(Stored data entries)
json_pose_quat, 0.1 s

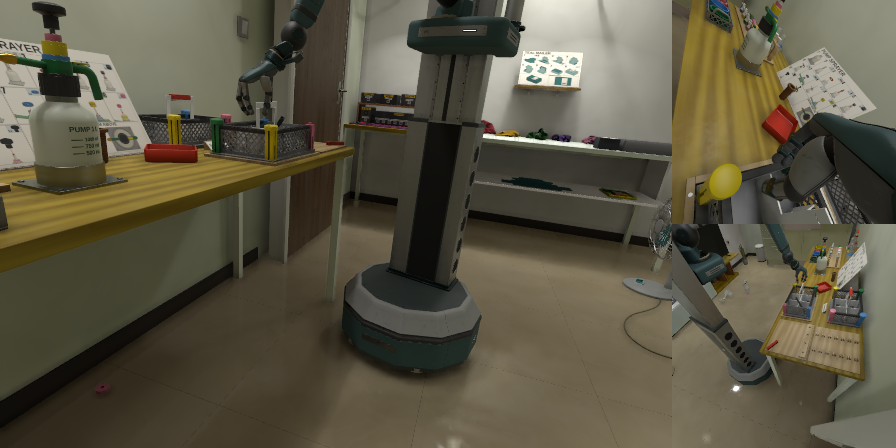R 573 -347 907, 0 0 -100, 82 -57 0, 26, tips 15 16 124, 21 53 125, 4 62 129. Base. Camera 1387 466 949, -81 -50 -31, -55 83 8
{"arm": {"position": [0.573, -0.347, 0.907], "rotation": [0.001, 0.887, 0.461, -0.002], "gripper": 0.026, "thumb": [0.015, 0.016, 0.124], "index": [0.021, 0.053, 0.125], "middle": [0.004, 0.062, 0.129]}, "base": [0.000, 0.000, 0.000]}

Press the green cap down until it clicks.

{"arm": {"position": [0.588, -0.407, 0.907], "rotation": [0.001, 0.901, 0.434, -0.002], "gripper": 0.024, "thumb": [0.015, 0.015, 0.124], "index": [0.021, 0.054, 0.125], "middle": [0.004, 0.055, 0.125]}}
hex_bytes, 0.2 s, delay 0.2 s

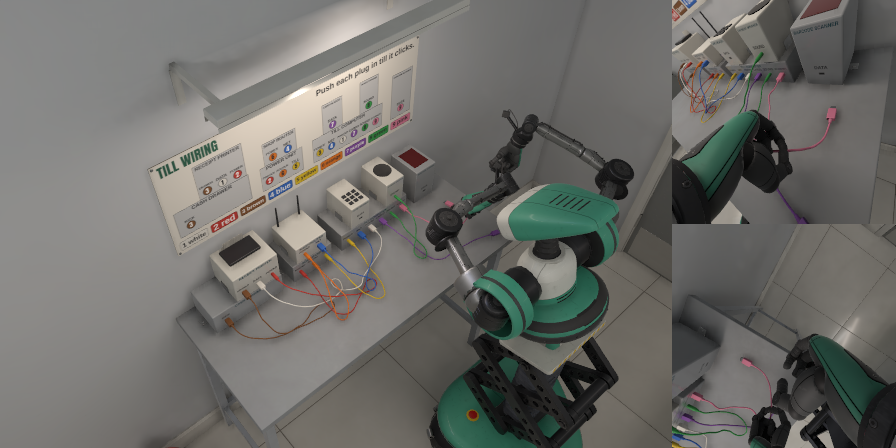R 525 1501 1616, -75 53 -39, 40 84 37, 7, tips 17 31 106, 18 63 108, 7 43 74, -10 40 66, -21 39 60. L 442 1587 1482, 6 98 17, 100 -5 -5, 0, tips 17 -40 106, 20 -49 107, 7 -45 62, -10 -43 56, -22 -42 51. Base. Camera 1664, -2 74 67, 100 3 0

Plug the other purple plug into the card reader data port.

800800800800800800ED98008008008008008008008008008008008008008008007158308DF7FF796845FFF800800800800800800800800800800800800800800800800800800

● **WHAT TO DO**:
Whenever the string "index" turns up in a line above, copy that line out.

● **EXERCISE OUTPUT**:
{"arm": {"position": [0.573, -0.347, 0.907], "rotation": [0.001, 0.887, 0.461, -0.002], "gripper": 0.026, "thumb": [0.015, 0.016, 0.124], "index": [0.021, 0.053, 0.125], "middle": [0.004, 0.062, 0.129]}, "base": [0.000, 0.000, 0.000]}
{"arm": {"position": [0.588, -0.407, 0.907], "rotation": [0.001, 0.901, 0.434, -0.002], "gripper": 0.024, "thumb": [0.015, 0.015, 0.124], "index": [0.021, 0.054, 0.125], "middle": [0.004, 0.055, 0.125]}}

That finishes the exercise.